The XRD pattern is the same as that of Ni-Fe-P of example 1. FIG. 14 shows that the sample is at 0.2A g^-1The charge and discharge performance diagram under current density is used as a potassium ion battery cathode material to assemble a potassium ion half battery, and the first discharge capacity is up to 1100 mAh g^-1After that the capacity is from 600mAh g^-1The attenuation begins to occur, and the electrochemical performance is good. FIG. 15 is a graph of the cycle performance of the composite material, after 50 cycles, the capacity dropped to 200 mAh g^-1The stability of the composite material in the application of potassium electricity needs to be improved.

Claims

1. A preparation method of self-supporting nickel-iron-phosphorus composite nanosheets is characterized by comprising the following steps: adding deionized water into nickel salt, ferric salt, ammonium salt and urea to prepare a mixed solution, uniformly stirring, transferring the mixed solution into a reaction kettle, obliquely placing foamed nickel at 100 DEG C^oC-140^oC, carrying out hydrothermal reaction for 2-6 h to prepare a nickel-iron composite precursor; drying the ferronickel composite precursor at constant temperature, placing the dried ferronickel composite precursor in sintering equipment, placing a phosphorus source in an air inlet of the sintering equipment under the nitrogen atmosphere, and enabling the phosphorus source to be spaced from the ferronickel composite precursor by 8-12 cm, and performing heat treatment at room temperature by 2-5 cm^oThe temperature rises to 300-400 ℃ at the rate of C/min^oAnd C, carrying out a phosphating reaction for 1-3 h to obtain the self-supporting nickel-iron-phosphorus composite nanosheet.

2. A method of making self-supporting nickel iron phosphorus composite nanoplates as in claim 1, wherein: the nickel salt being Ni (NO)₃)₂·6H₂O; the iron salt being Fe (NO)₃)₃·9H₂O; the ammonium salt being NH₄F。

3. A method of preparing self-supporting nickel iron phosphide composite nanoplates as claimed in claim 2, characterised in that: the mol ratio of nickel nitrate, ferric nitrate, ammonium fluoride and urea is 1: 1.2-3: 3-8: 12-18.

4. A method of preparing self-supporting nickel iron phosphide composite nanoplates as claimed in claim 3, characterised in that: the mol ratio of nickel nitrate, ferric nitrate, ammonium fluoride and urea is 1: 2: 6: 15.

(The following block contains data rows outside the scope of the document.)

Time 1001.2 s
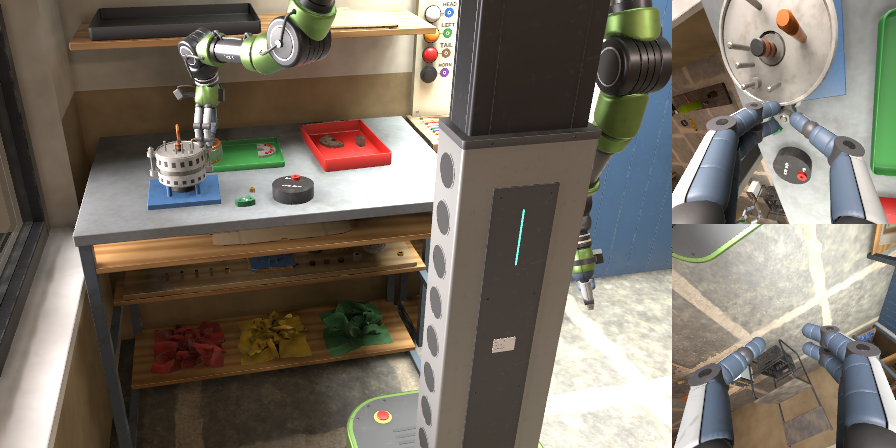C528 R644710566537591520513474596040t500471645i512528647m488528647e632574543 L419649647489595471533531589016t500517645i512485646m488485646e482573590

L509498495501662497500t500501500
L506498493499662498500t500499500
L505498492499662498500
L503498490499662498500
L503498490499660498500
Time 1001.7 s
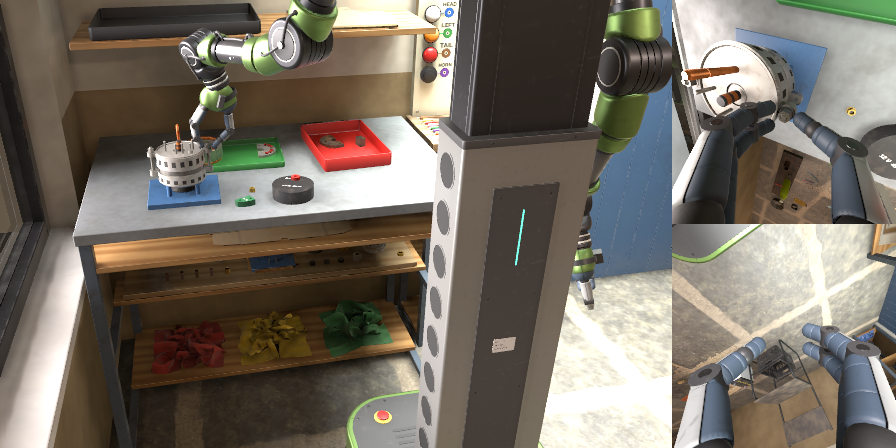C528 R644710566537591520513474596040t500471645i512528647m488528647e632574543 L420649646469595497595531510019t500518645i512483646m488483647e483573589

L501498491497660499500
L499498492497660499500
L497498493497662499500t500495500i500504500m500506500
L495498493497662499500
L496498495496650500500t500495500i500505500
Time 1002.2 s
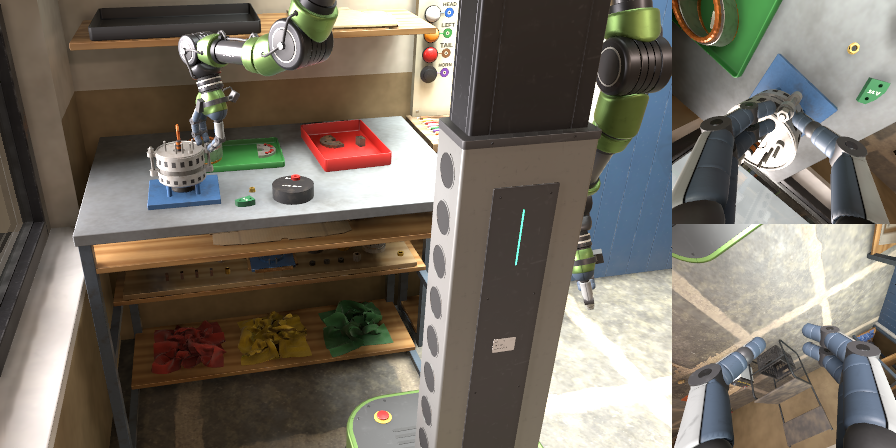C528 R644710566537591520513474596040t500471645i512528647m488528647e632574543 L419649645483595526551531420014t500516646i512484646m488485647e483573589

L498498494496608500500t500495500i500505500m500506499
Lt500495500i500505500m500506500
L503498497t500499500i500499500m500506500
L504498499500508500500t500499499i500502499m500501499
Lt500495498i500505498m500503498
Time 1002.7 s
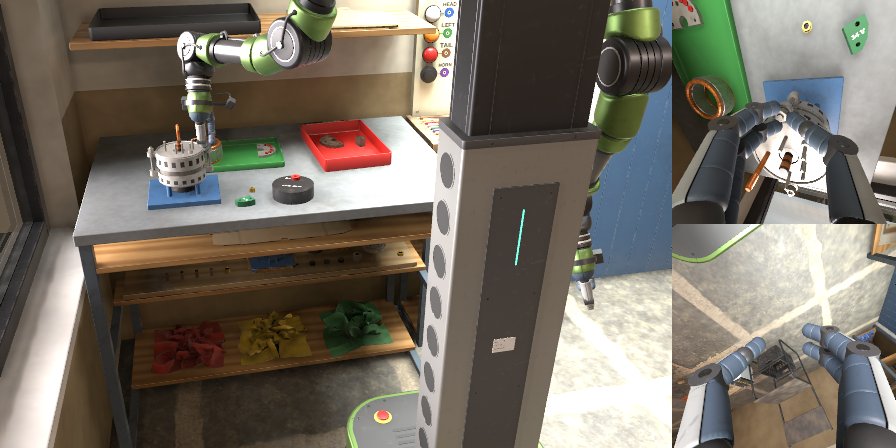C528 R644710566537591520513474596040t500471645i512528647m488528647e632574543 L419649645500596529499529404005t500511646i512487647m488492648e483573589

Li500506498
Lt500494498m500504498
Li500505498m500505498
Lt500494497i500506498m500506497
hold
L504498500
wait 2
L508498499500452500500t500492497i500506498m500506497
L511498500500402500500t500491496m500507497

5. a method of making self-supporting nickel iron phosphorus composite nanoplates as in claim 1, wherein: the phosphorus source used in the phosphorization process is NaH₂PO₂·H₂O, the addition amount of the phosphorus source is 0.06-0.1 g cm of the surface area of the foamed nickel^-2。

6. A method of making self-supporting nickel iron phosphorus composite nanoplates as in claim 5, wherein: the addition amount of the phosphorus source is 0.067g cm of the surface area of the foamed nickel^-2。

7. A method of making self-supporting nickel iron phosphorus composite nanoplates as in claim 1, wherein: the hydrothermal reaction temperature is 120 ℃, and the hydrothermal reaction time is 4 hours; the temperature of the phosphating reaction is 350 ℃, and the time of the phosphating reaction is 2 hours.